9. This of course means that the authority and dignity of our courts must be upheld at all times and this differentiates civilized societies from those applying the law of the jungle. A Court order is binding on the party against whom it is addressed and until set aside remains valid and is to be complied with. I shudder to think of the place of our judicial system if parties are left to freely decide what court orders to obey and which ones to ignore. Parties must realize that once they are brought to court they are subject to the jurisdiction of the Court. Under Article 159(1) of the Constitution, Judicial authority is derived from the people and vests in, and shall be exercised by, the courts and tribunals established by or under the Constitution. In exercising judicial authority the Courts and Tribunals are, inter alia, to be guided by the principle that the purpose and principles of the Constitution shall be protected and promoted. Under Article 10(1) of the Constitution the national values and principles of governance in the Article bind all State organs, State officers, public officers and all persons whenever any of them (a) applies or interprets the Constitution; (b) enacts, applies or interprets any law; or (c) makes or implements public policy decisions. Under clause (2)(a) of the same Article the national values and principles of governance include the rule of law.
10. The only remedy should one feel aggrieved by a Court order, for them come back to Court for them to be reviewed or varied or set aside. The Court will not condone deliberate disobedience of its orders and will not shy away from its responsibility to deal firmly with proved contemnors. It is the duty of the Court not to condone deliberate disobedience of its orders nor waiver from its responsibility to deal decisively and firmly with contemnors. The Court does not, and ought not to be seen to make orders in vain; otherwise the Court would be exposed to ridicule, and no agency of the constitutional order would then be left in place to serve as a guarantee for legality, and for the rights of all people.

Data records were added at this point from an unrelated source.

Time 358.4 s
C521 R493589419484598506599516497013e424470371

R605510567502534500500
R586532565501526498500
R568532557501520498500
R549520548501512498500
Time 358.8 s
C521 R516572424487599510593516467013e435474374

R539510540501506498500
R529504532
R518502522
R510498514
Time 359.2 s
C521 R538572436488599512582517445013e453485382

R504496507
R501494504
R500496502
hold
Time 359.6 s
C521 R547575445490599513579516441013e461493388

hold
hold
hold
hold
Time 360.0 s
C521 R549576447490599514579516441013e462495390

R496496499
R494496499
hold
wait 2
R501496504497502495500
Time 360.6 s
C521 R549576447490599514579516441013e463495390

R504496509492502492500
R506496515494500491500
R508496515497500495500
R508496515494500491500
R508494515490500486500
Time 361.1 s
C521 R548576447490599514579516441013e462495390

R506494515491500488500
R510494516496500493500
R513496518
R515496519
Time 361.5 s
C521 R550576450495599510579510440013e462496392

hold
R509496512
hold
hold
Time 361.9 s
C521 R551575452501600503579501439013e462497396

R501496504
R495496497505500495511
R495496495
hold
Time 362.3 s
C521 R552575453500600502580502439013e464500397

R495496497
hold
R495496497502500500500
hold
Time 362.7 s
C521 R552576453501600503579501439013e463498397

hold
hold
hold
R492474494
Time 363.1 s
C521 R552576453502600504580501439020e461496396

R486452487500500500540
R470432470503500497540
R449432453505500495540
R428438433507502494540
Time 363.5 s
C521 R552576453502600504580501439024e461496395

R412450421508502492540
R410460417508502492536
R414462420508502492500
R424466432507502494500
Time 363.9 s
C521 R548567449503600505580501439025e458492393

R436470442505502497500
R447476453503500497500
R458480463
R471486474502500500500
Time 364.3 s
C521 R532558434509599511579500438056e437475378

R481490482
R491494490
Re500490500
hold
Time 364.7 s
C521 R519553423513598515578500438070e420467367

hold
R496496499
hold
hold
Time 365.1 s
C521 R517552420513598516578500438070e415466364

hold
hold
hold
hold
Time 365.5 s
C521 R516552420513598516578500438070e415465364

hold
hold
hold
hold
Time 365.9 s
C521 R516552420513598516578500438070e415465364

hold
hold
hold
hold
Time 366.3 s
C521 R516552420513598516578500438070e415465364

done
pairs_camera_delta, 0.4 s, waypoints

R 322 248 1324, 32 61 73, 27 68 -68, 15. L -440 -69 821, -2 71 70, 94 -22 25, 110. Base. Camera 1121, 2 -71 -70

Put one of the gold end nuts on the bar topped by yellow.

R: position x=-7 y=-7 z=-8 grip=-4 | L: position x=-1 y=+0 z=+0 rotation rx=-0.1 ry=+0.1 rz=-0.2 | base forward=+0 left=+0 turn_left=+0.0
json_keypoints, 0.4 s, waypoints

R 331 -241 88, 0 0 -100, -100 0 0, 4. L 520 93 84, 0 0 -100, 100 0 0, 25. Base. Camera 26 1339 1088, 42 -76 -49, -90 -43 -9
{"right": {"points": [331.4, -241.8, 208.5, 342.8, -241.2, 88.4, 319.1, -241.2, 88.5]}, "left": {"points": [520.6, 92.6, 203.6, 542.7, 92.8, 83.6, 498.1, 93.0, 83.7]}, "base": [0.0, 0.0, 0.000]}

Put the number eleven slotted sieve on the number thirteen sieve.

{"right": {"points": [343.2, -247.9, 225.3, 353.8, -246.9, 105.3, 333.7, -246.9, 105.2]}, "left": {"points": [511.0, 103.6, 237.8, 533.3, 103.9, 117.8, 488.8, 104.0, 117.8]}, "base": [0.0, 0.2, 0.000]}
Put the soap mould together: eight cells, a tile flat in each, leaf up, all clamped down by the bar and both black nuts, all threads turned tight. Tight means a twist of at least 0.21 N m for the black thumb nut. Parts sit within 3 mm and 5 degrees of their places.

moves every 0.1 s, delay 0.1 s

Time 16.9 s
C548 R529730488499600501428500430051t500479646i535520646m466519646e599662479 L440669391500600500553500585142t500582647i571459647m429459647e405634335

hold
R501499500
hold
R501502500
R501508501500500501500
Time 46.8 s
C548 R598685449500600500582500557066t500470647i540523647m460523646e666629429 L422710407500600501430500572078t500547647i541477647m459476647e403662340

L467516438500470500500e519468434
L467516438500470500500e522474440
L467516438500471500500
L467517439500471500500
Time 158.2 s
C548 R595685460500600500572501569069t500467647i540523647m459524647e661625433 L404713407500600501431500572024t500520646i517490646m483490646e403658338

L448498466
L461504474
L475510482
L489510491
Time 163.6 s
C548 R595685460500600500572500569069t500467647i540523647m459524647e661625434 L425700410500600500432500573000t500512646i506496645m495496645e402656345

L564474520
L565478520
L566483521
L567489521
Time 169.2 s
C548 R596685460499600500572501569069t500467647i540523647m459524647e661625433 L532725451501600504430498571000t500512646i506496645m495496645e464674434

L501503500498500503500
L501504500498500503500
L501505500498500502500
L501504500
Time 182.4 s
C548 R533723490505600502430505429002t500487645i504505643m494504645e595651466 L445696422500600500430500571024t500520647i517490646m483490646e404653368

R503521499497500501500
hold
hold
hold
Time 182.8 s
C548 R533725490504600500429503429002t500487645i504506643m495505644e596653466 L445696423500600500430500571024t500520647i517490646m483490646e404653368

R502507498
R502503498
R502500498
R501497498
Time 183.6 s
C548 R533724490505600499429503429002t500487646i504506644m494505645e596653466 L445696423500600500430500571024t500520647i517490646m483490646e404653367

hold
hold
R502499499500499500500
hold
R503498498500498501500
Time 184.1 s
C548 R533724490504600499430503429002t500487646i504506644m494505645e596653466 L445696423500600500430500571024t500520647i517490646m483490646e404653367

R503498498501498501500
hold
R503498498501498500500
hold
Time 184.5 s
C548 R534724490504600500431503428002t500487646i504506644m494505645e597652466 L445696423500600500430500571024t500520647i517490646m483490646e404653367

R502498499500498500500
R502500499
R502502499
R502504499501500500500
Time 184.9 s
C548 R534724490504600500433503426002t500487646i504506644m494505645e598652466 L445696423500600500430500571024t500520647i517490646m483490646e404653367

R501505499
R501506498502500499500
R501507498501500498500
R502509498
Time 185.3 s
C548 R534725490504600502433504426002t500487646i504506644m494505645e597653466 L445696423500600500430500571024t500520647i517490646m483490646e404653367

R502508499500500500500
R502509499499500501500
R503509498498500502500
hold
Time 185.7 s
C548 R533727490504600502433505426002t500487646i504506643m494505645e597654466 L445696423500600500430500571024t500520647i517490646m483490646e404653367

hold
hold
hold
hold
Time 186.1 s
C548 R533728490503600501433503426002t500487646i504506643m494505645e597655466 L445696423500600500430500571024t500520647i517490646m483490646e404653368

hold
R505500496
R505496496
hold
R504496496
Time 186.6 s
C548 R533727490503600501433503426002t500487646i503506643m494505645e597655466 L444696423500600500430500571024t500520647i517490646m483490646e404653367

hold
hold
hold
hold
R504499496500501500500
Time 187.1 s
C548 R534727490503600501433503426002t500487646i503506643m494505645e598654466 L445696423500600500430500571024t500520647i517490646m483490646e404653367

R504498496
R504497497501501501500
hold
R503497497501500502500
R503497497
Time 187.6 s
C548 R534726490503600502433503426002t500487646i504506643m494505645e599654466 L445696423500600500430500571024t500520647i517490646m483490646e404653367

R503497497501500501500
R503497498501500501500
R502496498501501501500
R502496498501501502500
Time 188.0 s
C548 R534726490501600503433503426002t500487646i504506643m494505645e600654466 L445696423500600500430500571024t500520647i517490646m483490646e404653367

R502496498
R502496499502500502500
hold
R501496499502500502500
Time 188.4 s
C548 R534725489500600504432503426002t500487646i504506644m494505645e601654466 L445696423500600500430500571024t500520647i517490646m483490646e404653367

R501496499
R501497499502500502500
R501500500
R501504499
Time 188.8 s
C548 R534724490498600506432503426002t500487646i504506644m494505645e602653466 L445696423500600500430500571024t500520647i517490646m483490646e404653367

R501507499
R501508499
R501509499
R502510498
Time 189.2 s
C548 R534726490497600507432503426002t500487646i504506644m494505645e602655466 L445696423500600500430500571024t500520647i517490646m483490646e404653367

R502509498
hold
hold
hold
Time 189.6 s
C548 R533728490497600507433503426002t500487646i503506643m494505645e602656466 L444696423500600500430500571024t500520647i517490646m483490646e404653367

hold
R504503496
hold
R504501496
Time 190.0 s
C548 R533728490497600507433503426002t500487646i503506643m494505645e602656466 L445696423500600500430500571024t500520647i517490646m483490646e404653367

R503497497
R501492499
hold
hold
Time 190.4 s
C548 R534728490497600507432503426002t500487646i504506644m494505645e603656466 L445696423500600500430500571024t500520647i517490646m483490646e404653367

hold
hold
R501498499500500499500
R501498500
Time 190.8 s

11. Willful and flagrant disobedience of court orders undermines the authority and dignity of the Courts and must be dealt with firmly so that the Court’s authority is not brought into disrepute.
III. The findings. 12. For these reasons advanced above, the Honourable Court proceeds to make the following orders:-a.That the filed Appeal upon failure to comply with the conditions given be and is hereby by dismissed.b.That the Appellant to bear the costs of this motion.It Is So Ordered Accordingly.
RULING DELIVERED THROUGH THE MICROSOFT TEAM VIRTUAL, MEANS SIGNED AND DATED AT MOMBASA THIS 28TH DAY OF FEBRUARY 2025. ………………………………….HON. MR. JUSTICE L. L. NAIKUNI,ENVIRONMENT AND LAND COURT AT MOMBASARuling delivered in the presence of:a. M/s. Firdaus Mbula, the Court Assistant.b. M/s. Seif Advocate holding brief for Mr. Wangila Advocate for the Appellant.c. Mr. Tindika Advocate for the Respondent.